讲座时间:2026年4月22日 16:15-17:45

讲座地点:雁栖湖校区西区 教3-219

讲座题目:Shallow and Deep Neural Network Approximations

讲座嘉宾

N. Sukumar is a professor at the University of California, Davis, in the U.S. Sukumar has published 105 peer-reviewed articles in major international journals with 17650 citations, leading to an h-index of 53 (Source: Google Scholar). His research foci over the past decade has been on novel discretization methods (such as virtual element methods) on polytopal meshes, smooth maximum entropy approximation schemes, construction of high-order cubature rules over polytopes and curved geometries, and new methods development to solve the Kohn-Sham equations of density functional theory.
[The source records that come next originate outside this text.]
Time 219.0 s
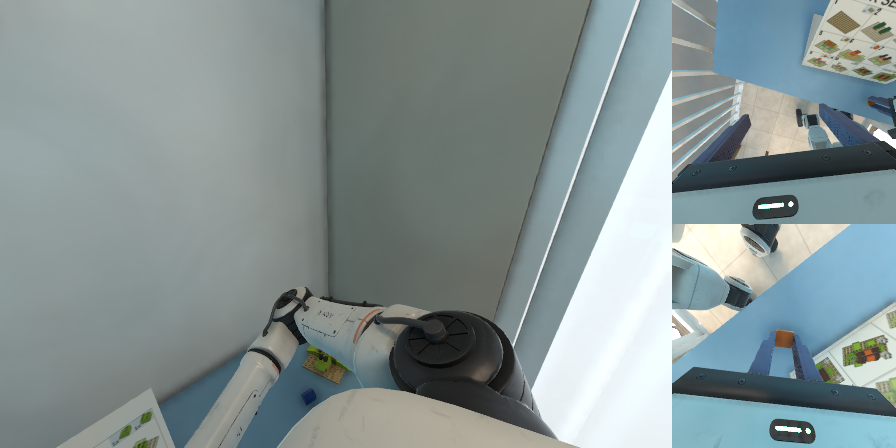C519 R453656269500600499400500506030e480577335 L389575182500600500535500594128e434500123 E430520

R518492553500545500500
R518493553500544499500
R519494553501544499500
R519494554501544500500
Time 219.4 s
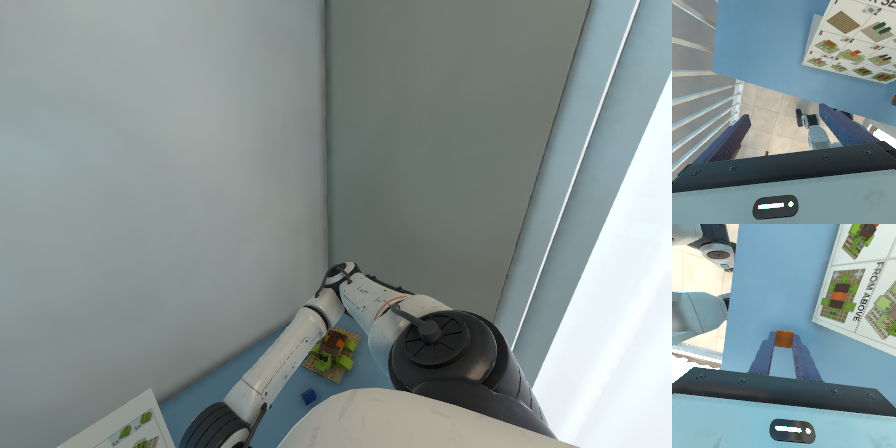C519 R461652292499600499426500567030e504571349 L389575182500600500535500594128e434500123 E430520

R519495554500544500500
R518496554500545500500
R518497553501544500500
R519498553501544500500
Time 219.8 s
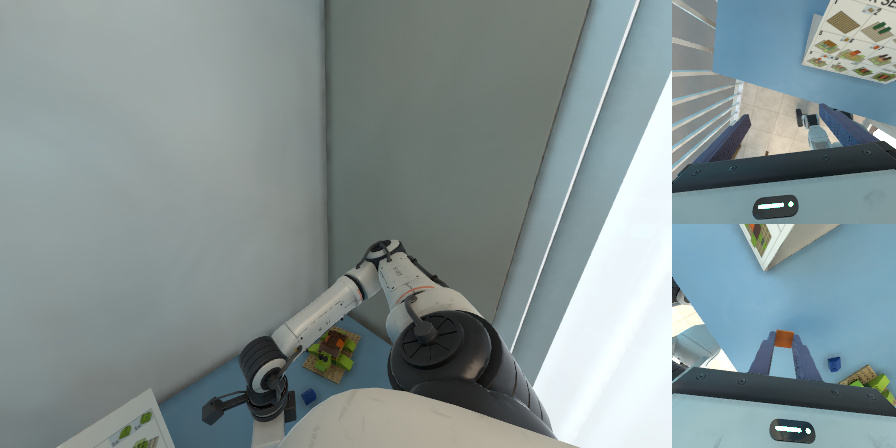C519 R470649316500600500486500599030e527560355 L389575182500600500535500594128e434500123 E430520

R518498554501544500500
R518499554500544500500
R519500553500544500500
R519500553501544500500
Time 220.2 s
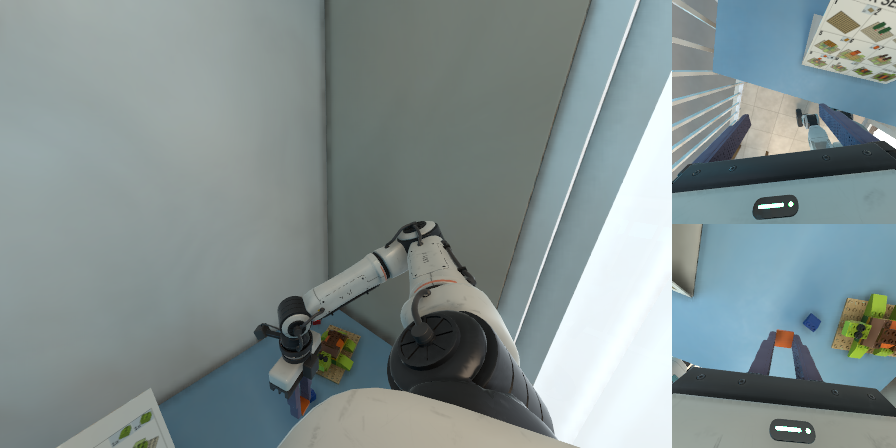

A recent emphasis is on applying deep learning to solve partial differential equations over complex geometries.

讲座内容

In scientific machine learning (SciML), physics-informed neural networks has become a powerful and emerging construct to solve systems of ordinary and partial differential equations. Underlying SciML are neural networks, which are nonlinear approximations.  In this lecture, I will introduce the essential concepts that underlie the building blocks of neural networks. To solve differential equations with PINNs, the use of shallow and deep neural networks (fully-connected feedforward multilayer perceptron, MLP) will be discussed.